Monday, January 16, 2006

Ramblings

And here I am, back from the land of viral fevers - funny how this blog, as my creation, feels a bit like a child, and my not having written anything (and therefore having neglected it) for quite a while now makes me feel rather like a guilty mother! Anyone else know what I mean?

This new year's been very weird - for the first time in quite a while there was no excitement leading up to the 31st, no 'what will I be doing', no festive feeling - perhaps that's because last year was easily the worst (and the best, my marriage being the one thing that saved my sanity and kept me whole) in my entire life - friends and family reading this will know just what I'm talking about. So I certainly wasn't in any partying spirit - all I could pray for most fervently was that things would improve with the dawning of 2006 - though, of course, the cynic in me couldn't see how moving from one day to the next could make all the difference in the world. I mean, this Gregorian calendar is an artificial, cultural construct - the Bengali calendar, for instance, is completely different. New Year's going to happen only in April for us Bongs. And the fact that Delhi's been so miserably, unnaturally cold didn't help.

Then, of course, I went and got viral fever and so ushered in the new year from bed, with a temperature that alternated between 100 and 103 degrees.

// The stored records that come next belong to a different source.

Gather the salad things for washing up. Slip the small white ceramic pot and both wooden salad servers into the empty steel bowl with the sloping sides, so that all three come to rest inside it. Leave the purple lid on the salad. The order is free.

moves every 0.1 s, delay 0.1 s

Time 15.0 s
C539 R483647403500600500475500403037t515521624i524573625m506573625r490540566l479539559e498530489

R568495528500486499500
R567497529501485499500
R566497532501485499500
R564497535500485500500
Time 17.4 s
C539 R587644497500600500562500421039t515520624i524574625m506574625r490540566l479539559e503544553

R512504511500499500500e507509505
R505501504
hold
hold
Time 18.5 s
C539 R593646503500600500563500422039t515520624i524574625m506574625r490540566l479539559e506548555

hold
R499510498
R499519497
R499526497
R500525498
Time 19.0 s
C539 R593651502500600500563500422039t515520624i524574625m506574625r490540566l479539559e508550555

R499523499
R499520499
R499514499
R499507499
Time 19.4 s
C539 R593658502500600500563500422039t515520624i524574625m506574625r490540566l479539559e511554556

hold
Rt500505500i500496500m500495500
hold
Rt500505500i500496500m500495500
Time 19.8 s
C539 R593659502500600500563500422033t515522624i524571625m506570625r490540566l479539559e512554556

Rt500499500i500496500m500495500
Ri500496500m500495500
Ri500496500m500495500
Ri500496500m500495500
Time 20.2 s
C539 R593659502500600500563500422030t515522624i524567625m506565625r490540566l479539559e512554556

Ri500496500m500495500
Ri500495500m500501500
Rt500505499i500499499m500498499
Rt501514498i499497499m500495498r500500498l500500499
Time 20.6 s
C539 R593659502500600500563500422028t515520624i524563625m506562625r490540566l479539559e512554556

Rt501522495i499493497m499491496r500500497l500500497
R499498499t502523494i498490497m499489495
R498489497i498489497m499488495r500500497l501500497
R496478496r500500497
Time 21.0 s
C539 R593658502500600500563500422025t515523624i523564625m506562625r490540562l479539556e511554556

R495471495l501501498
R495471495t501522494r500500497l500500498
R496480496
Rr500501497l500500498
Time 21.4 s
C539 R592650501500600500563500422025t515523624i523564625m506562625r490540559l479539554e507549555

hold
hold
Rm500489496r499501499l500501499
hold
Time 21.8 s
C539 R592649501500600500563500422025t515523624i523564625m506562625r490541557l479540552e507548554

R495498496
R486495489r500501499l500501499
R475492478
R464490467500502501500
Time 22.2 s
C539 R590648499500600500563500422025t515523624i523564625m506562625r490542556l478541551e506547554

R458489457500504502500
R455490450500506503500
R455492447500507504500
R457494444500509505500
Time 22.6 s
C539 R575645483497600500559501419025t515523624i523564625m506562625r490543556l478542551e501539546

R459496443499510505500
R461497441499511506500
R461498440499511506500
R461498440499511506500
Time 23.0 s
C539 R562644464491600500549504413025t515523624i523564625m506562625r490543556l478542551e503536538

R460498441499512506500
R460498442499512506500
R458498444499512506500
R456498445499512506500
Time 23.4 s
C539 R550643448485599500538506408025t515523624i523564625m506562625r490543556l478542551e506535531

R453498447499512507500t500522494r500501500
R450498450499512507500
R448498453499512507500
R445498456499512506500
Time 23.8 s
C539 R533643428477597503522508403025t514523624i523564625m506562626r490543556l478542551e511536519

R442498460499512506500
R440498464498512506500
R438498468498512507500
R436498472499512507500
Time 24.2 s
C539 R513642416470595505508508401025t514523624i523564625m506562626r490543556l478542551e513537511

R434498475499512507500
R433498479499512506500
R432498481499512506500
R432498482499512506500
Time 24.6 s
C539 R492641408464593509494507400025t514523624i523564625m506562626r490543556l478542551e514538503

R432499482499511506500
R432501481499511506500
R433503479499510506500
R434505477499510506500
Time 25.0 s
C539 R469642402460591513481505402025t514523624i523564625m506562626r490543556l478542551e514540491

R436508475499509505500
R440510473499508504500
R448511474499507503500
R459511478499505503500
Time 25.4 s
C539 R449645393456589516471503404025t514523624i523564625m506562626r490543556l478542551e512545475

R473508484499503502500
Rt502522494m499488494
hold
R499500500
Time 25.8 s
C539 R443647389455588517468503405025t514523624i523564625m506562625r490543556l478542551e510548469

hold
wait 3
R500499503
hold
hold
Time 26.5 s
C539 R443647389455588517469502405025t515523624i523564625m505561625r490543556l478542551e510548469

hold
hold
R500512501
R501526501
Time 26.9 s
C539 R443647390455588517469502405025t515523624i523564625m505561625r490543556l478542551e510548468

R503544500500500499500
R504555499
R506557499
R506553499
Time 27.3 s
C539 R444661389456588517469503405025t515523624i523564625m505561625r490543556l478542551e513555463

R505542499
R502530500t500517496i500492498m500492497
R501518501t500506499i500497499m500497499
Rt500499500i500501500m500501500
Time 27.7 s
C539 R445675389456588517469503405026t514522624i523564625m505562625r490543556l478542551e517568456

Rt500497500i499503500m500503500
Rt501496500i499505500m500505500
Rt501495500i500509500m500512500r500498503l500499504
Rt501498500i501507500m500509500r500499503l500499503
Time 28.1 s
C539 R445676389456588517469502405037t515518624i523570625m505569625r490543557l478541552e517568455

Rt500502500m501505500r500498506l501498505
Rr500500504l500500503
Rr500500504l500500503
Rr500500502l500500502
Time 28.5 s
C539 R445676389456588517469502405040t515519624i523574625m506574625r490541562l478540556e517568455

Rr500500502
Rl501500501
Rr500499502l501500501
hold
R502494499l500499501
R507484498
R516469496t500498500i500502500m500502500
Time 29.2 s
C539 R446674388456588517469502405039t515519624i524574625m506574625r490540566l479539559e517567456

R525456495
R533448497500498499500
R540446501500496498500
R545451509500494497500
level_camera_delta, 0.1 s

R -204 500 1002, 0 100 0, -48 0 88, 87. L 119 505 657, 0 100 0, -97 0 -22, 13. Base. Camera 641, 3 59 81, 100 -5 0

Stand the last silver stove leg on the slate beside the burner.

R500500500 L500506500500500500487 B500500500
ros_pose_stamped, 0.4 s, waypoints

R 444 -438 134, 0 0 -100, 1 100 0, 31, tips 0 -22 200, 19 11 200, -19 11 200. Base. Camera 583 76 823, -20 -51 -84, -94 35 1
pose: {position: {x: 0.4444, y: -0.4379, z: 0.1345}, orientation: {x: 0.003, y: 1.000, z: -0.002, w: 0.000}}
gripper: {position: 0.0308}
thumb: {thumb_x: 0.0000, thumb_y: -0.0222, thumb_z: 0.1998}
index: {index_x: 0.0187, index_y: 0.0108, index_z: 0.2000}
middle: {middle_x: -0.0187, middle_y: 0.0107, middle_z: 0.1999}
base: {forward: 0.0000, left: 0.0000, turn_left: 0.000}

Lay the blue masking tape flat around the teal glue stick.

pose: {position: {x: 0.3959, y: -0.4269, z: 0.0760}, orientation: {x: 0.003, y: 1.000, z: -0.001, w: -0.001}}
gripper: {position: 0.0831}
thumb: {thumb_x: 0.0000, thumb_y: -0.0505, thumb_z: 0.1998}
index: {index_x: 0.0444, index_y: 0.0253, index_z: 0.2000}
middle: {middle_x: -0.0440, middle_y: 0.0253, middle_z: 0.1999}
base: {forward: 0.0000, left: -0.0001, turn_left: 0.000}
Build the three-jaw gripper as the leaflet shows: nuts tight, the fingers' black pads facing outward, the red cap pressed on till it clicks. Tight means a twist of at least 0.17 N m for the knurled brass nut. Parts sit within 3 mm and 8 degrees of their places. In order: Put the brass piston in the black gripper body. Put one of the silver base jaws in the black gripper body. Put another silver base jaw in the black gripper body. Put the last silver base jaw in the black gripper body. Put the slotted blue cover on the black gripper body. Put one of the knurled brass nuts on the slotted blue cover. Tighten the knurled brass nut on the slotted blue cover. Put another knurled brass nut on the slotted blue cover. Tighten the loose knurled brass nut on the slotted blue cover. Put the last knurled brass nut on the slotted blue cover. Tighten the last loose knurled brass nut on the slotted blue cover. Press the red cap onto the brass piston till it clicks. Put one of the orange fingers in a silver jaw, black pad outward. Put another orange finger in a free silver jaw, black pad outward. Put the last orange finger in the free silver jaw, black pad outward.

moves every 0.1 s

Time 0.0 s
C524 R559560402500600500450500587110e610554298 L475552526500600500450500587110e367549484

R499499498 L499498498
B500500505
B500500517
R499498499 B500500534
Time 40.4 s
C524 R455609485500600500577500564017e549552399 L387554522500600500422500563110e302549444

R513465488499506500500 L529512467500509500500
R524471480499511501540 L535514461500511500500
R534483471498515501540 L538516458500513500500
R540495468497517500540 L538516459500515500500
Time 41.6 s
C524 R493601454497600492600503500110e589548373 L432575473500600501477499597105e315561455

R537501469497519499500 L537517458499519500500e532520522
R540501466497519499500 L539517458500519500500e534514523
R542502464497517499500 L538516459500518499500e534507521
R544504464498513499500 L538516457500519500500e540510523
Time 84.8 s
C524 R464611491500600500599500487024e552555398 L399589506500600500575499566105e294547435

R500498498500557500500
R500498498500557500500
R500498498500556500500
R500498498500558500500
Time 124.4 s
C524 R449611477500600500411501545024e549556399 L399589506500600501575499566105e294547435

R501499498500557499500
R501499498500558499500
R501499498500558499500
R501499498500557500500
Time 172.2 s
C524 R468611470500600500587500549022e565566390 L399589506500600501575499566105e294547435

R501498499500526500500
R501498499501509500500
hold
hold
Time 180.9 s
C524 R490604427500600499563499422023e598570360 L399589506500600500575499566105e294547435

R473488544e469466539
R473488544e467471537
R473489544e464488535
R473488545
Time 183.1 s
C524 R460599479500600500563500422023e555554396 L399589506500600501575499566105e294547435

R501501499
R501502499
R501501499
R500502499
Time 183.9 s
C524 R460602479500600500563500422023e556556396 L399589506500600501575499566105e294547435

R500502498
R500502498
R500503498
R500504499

Oh yes, and I watched this thriller called Final Destination 2, which was all about these people escaping death and then Death (yes, that mean guy with a capital 'D') hunting them down and kicking their asses (as Ross would say in Friends). But my good deed for the year where my own self is concerned has been joining the gym where my husband works out a week back - something I've wanted to do for quite a while now - so last week saw me huffing and puffing away at all these clanking machines (some I feel positively terrified of), staring enviously at nicely toned and far stronger people around, and doing some more huffing and puffing in a bit to join their ranks as soon as I can. And I'm a mass of aches at the moment and letting out these screeches if I even so much as lift my arm - I never even knew I had all these muscles in all these spots!

But don't be fooled by my moaning - gyms are good places. And highly addictive besides.